A question of IT Support

  SDJ 02:36 24 Jan 06
Locked

I have just finished up with a research project into IT failures and contingency plans. One area that came back with mixed results was that of IT support in small businesses.

I wonder if the good people of this forum would share their experiences in this. My main questions are how many businesses of 50 employees or less have a designated IT employee or have a formal contract with a support company or both?

my research showed that many professional businesses failed to utilize such a hierarchy and in some cases relied on staff, many of those where employed for other means.

I would be grateful for any comments on this.

  silverous 08:51 24 Jan 06

..I think you will need to categorise companies more than just '50 employees or less'.

We have only 40 employees yet being a company in the financial sector, with systems classified as 'complex' by our auditors, we necessitate an IT Support infrastructure and by being regulated are expected (and see the need for) extensive Disaster Recovery/Business Continity plans which are regularly tested.

I suggest that you add to your criteria: i) Complexity of systems required and ii) Regulatory Status

I'm not suggesting people only have contingency plans if they are regulated but it certainly encourages people to if the FSA are asking to see it, you could read the 2nd criteria another way as companies who need contingency plans perhaps more than others because their business relies on their systems. A small plumbing firm might be able to start up the next day after a disaster with no IT systems. A small Stockbroker might well not.
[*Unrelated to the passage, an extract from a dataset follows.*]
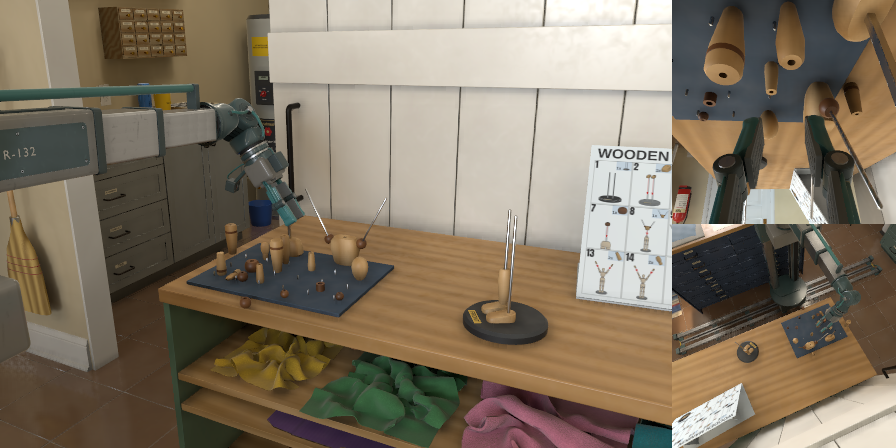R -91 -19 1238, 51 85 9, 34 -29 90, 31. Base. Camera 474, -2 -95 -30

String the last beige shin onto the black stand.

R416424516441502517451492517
  wiz-king 12:36 24 Jan 06

I work for a small business of about 50 employees and we have a complex network that covers two main sites about twenty miles apart and also several persons who work from home. We have a outside company for network support and as we use specialist software we have the support for that arranged with the supplier, all the PCs and servers have manufactures next day support.
We lasted several years with only software support and hardware was fixed by me but the new network is beyond my computer skills! We have a network with two servers -one on each site- so that if one fails the other takes over, all work is backed up to a another hard drive every four hours and to tape off site once a day.The software supplier also has a copy of our data-base that is kept upto date once a day.
Being on two sites has forced us to have a duplicate system, even before computers we used to transfer info by fax and a daily van trip with paperwork!

  spuds 14:03 24 Jan 06

Depending on the company and its products, I would agree with your findings, that reliance of local available staff is still much the normal way. A friend of mine owns a company that employs 48 staff with use of 19 computers for design work.Most of his requirements of setting-up and maintenance, are undertaken by himself and a couple of lads from the shop floor.

He did bring in a consutancy firm last year, but due to expense and wrong information, he returned back to the old methods.

  SDJ 23:30 24 Jan 06

Some very good points and some familiar ones too!
The research was specifically for businesses with 50 employees or less (a requirement).

I am interested in the FSA regs, something that was not covered by my research.

Thanks all.

  SDJ 23:45 24 Jan 06

One of the firms surveyed was an Accountants, they failed to mention any regulations imposed by the FSA. Could you possible point me in the direction of some information on said regulations?

Thanks

  De Marcus™ 23:48 24 Jan 06
  Sir Radfordin 23:49 24 Jan 06

I have done some ad-hoc work for some small businesses (2/3 people) mostly in the automotive trade. The logic of these people has nearly always been if it doesn't make me money I won't spend money on it. It is very hard for them to spend a couple of hundred pounds getting very good backup systems in place when they have never seen the need for it, or think they will benefit from it. The nature of these businesses has been that stock is nearly always bought using a bank loan and so there isn't money for anything else.

The other issue that has faced small companies I've worked with is that they've got so far using an ad-hoc system/network but the next step will cost significantly more and it is very hard to justify in their minds the cost/benefits.

No doubt (in my mind at least!) one reason why people don't put a formal agreement in place for IT Support is because they don't know enough to make a good decision or know where to get independent advice. In the same way you or I have to decide which plumber/mechanic/builder to use a small business has to do the same for it's IT support.

I guess there are a signifcant number of small businesses run by people who aren't of the 'IT generation' and so don't even think about the risks that go with not having backups etc. There needs to be a whole change in culture and perception before that one will be addressed.